Table 7: Results from HPCC StarSTREAM Triad benchmark. Results from best performing run.
System | Cores per node | Memory Channels | StarSTREAM per core (GB/s) | StarSTREAM per node (GB/s) |
---|---|---|---|---|
Isambard | 64 | 8 | 3.461 | 221.485 |
Peta4-Skylake | 32 | 6 | 4.508 | 144.256 |
Tesseract | 24 | 6 | 5.181 | 124.339 |
Cirrus | 36 | 4 | 2.718 | 97.848 |
Athena | 28 | 4 | 3.304 | 92.512 |
Thomas | 24 | 4 | 3.694 | 88.656 |
ARCHER | 24 | 4 | 3.036 | 72.864 |
In this initial performance comparison, we have run three benchmarks using three different applications:
- CASTEP: Al Slab benchmark (not on GPU systems)

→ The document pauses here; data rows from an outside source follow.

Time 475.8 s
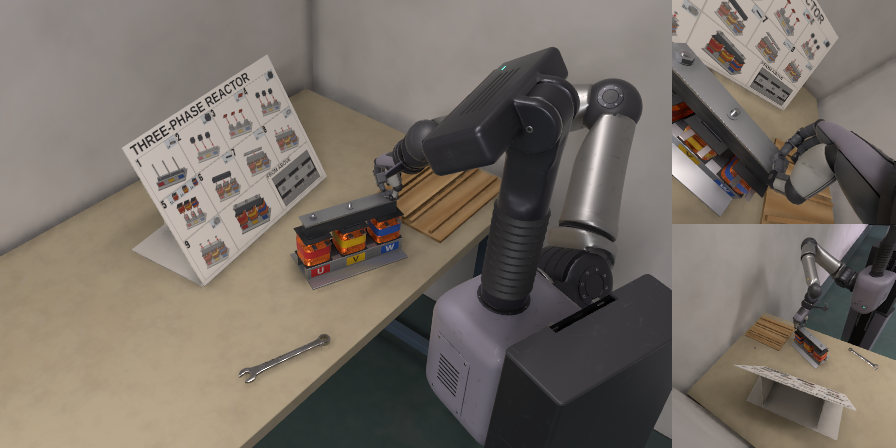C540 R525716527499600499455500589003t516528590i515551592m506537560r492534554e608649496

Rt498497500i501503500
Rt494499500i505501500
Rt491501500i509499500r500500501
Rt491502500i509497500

- OpenSBLI: Taylor-Green vortex 512^3 benchmark (not on GPU systems)
- GROMACS: 1400k atom benchmark
More details on these benchmarks are found in the individual sections below.

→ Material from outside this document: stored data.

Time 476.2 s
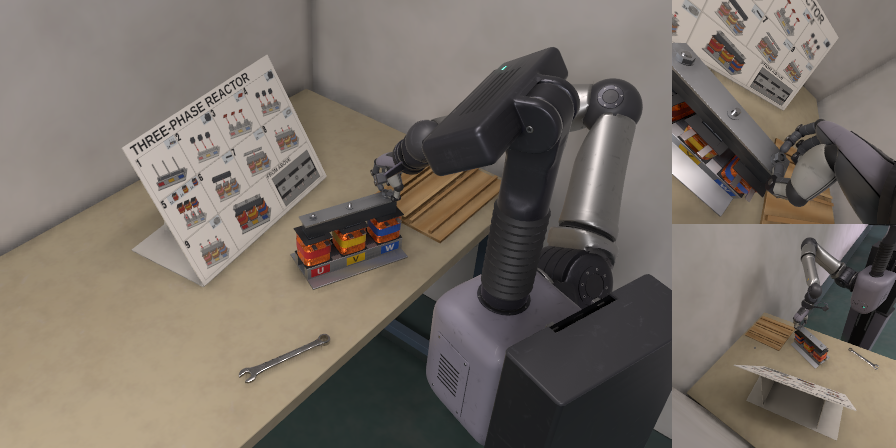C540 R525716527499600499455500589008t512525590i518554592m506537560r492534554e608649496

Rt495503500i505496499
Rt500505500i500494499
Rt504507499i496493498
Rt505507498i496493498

A rendered Python notebook with the analysis used to produce the perfomance data reported below can be found on GitHub at:
CASTEP is a general-purpose, DFT-based, materials science application. Written in Fortran with MPI and OpenMP parallelism.
Table 8: Summary of CASTEP compile options on different platforms
System | Compiler | Libraries |
---|---|---|
ARCHER | GCC 6.1 | Intel MKL 17.0.098, FFTW 3.3.4.11, Cray MPT 7.5.5 |
Athena | GCC 6.3 | Intel MKL 17.2.174, Intel MPI 17.2.174 |
Cirrus | Intel 17.2.174 | Intel MKL 17.2.174, SGI MPT 2.16 |
Isambard | Cray 8.7.0.5323 | Cray LibSci 17.09.1.2, FFTW 3.3.6.3, MPICH 3.2.0.4 |
Peta4-Skylake | Intel 17.4 | Intel MKL 17.4, FFTW 3.3.6, Intel MPI 17.4 |
Tesseract | GCC 7.3 | Intel MKL 18.1.163, Intel MPI 18.1.163 |
Thomas | Intel 18.3 | Intel MKL 18.3, Intel MPI 18.3 |
Full details of the compile options, job submission scripts, the full output data and analysis scripts are available on GitHub at:
The CASTEP application does not currently support execution on GPU accelerators (although this functionality is currently under development by the CASTEP team) so we only include results for CPU-based systems.
We have measured the performance of the Al Slab (al3x3) benchmark that is able to run on small node counts. We expect the single-node performance of this benchmark to depend on the floating-point performance of the processors. This is a strong scaling benchmark. This benchmark uses double precision floating point operations (as is used in practice by users).
Note: Strong scaling is where the number of parallel processes/threads is increased while the problem size is kept the same. This generally leads to each process/thread having less computational work as the number of processes/threads is increased.
We compare the single-node performance in Table 9. The performance is measured in mean SCF cycles per second (i.e. 1 / mean SCF cycle time). All the raw data for the table can be found in the repository linked above.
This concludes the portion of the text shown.